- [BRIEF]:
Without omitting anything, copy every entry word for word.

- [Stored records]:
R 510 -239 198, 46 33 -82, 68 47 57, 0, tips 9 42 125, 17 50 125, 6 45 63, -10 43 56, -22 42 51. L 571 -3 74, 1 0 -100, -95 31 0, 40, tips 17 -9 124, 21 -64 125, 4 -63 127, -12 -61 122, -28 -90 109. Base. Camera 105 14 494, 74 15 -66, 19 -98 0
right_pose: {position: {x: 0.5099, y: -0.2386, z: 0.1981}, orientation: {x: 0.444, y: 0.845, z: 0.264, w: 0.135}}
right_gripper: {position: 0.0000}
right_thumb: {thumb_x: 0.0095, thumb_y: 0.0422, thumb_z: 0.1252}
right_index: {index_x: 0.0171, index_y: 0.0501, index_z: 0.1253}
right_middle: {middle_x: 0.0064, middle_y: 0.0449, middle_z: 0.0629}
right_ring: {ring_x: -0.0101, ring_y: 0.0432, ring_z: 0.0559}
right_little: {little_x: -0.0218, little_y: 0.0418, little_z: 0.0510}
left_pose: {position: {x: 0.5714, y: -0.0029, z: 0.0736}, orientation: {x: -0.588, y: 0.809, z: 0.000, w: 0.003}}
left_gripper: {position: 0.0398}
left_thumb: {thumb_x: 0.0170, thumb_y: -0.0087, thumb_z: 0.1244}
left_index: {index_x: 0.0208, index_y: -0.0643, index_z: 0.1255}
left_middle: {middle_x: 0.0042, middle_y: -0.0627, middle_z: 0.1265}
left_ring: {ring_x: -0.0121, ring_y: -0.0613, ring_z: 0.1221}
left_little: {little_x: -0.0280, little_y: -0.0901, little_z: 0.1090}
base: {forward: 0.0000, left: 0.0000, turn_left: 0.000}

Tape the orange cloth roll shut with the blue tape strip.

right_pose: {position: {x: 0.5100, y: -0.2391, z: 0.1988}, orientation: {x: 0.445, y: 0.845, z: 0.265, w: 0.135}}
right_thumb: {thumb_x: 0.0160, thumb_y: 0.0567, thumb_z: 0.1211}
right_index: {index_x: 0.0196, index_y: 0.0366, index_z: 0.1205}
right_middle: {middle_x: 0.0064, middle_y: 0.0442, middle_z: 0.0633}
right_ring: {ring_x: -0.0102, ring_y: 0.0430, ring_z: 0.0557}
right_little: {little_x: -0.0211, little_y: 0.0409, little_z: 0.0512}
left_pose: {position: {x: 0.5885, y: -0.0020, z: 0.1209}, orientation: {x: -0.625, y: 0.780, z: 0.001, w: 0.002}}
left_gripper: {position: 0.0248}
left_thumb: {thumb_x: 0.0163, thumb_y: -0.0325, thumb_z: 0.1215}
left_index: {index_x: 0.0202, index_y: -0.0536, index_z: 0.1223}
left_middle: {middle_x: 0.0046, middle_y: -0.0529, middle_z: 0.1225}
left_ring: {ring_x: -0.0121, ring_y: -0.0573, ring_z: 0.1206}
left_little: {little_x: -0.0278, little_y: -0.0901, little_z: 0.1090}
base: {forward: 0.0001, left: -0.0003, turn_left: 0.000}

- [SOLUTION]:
R 510 -239 198, 46 33 -82, 68 47 57, 0, tips 9 42 125, 17 50 125, 6 45 63, -10 43 56, -22 42 51. L 571 -3 74, 1 0 -100, -95 31 0, 40, tips 17 -9 124, 21 -64 125, 4 -63 127, -12 -61 122, -28 -90 109. Base. Camera 105 14 494, 74 15 -66, 19 -98 0
right_pose: {position: {x: 0.5099, y: -0.2386, z: 0.1981}, orientation: {x: 0.444, y: 0.845, z: 0.264, w: 0.135}}
right_gripper: {position: 0.0000}
right_thumb: {thumb_x: 0.0095, thumb_y: 0.0422, thumb_z: 0.1252}
right_index: {index_x: 0.0171, index_y: 0.0501, index_z: 0.1253}
right_middle: {middle_x: 0.0064, middle_y: 0.0449, middle_z: 0.0629}
right_ring: {ring_x: -0.0101, ring_y: 0.0432, ring_z: 0.0559}
right_little: {little_x: -0.0218, little_y: 0.0418, little_z: 0.0510}
left_pose: {position: {x: 0.5714, y: -0.0029, z: 0.0736}, orientation: {x: -0.588, y: 0.809, z: 0.000, w: 0.003}}
left_gripper: {position: 0.0398}
left_thumb: {thumb_x: 0.0170, thumb_y: -0.0087, thumb_z: 0.1244}
left_index: {index_x: 0.0208, index_y: -0.0643, index_z: 0.1255}
left_middle: {middle_x: 0.0042, middle_y: -0.0627, middle_z: 0.1265}
left_ring: {ring_x: -0.0121, ring_y: -0.0613, ring_z: 0.1221}
left_little: {little_x: -0.0280, little_y: -0.0901, little_z: 0.1090}
base: {forward: 0.0000, left: 0.0000, turn_left: 0.000}

Tape the orange cloth roll shut with the blue tape strip.

right_pose: {position: {x: 0.5100, y: -0.2391, z: 0.1988}, orientation: {x: 0.445, y: 0.845, z: 0.265, w: 0.135}}
right_thumb: {thumb_x: 0.0160, thumb_y: 0.0567, thumb_z: 0.1211}
right_index: {index_x: 0.0196, index_y: 0.0366, index_z: 0.1205}
right_middle: {middle_x: 0.0064, middle_y: 0.0442, middle_z: 0.0633}
right_ring: {ring_x: -0.0102, ring_y: 0.0430, ring_z: 0.0557}
right_little: {little_x: -0.0211, little_y: 0.0409, little_z: 0.0512}
left_pose: {position: {x: 0.5885, y: -0.0020, z: 0.1209}, orientation: {x: -0.625, y: 0.780, z: 0.001, w: 0.002}}
left_gripper: {position: 0.0248}
left_thumb: {thumb_x: 0.0163, thumb_y: -0.0325, thumb_z: 0.1215}
left_index: {index_x: 0.0202, index_y: -0.0536, index_z: 0.1223}
left_middle: {middle_x: 0.0046, middle_y: -0.0529, middle_z: 0.1225}
left_ring: {ring_x: -0.0121, ring_y: -0.0573, ring_z: 0.1206}
left_little: {little_x: -0.0278, little_y: -0.0901, little_z: 0.1090}
base: {forward: 0.0001, left: -0.0003, turn_left: 0.000}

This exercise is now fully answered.